Tutti nasciamo con una potenziale intelligenza numerica uguale, tutti possiamo sviluppare le capacità di calcolo, di classificazione, di elaborazione di dati, di programmazione computazionale. La scienza e la matematica non fanno distinzioni di genere: ogni bambino, appena nato, riesce a distinguere le quantità, le forme, le dimensioni degli oggetti. Ogni bambino possiede un concetto innato di numero.
A scuola dell’infanzia, attraverso l’osservazione del mondo, si insegnano i concetti topologici, l’insiemistica, le reazioni tra oggetti, le differenze e le uguaglianze e gli alunni, che si trovano nella piena fase pre-operatoria (Piaget) diventano in grado di affrontare i problemi, focalizzandosi su un elemento per volta, in modo selettivo. Analizzare e risolvere problemi è proprio la base del pensiero scientifico, che include non solo la capacità di calcolo, ma anche la capacità di problem solving.
L’intelligenza numerica deve essere stimolata già dalla prima infanzia, attraverso giochi che introducano il bambino nel mondo della matematica e delle scienze. Riordinare i giochi, ad esempio, è considerata un’attività fortemente collegata all’ambito matematico.In classe, i bambini, riconoscono le diverse funzioni dei giocattoli che hanno a disposizione, riescono a catalogarli e classificarli a seconda della grandezza, della forma e del colore. Ci sono modalità divertenti per “fare matematica” senza libri, l’intero mondo in cui siamo immersi è pieno di oggetti che possono essere misurati. Si può dire che il concetto di numero nasce con noi e ha lo stesso sviluppo che ha la capacità di lettura dell’alfabeto.

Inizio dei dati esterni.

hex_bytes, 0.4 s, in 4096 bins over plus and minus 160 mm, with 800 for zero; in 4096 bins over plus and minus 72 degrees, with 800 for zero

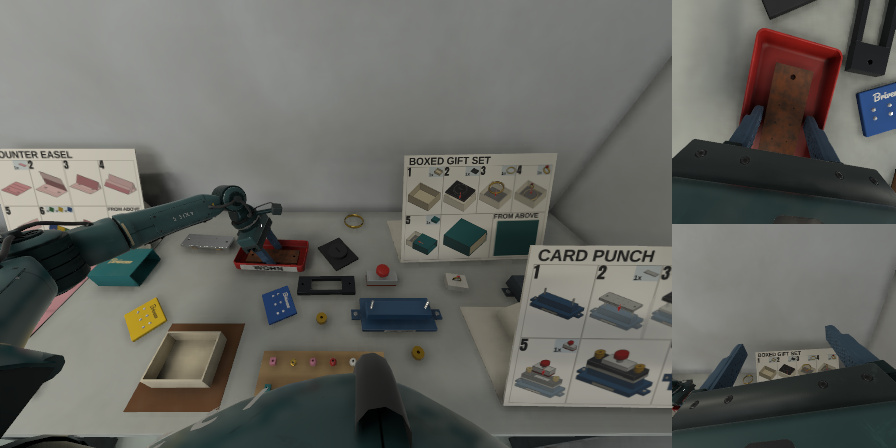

L’alfabetizzazione matematica viene, però, spesso, sottovalutata, a discapito dell’intelligenza numerica che, se non stimolata correttamente, rischia di non incrementarsi con la crescita. Alle bambine, poi, proprio per una questione di stereotipi, si rischia di non dare gli stimoli necessari per sviluppare queste competenze e per far crescere la passione verso certe materie. Così le percentuali relative alla probabilità che le ragazze conseguano una laurea in campo scientifico restano basse. Tanto che le Nazioni Unite hanno ritenuto necessario fissare un Women in Science day, vale a dire un giorno (l’11 febrbaio) in cui si celebrano le donne che lavorano nelle Stem e si dà il via a programmi per avvicinare bambine e ragazze a queste materie.
In questo la scuola gioca un ruolo prioritario per dare alle bambine e alle giovani la possibilità di sviluppare la capacità di autodeterminarsi, di decidere cosa diventare, di scegliere di diventare persone che contano. Perché il diritto di contare appartiene a tutti, senza distinzione alcuna.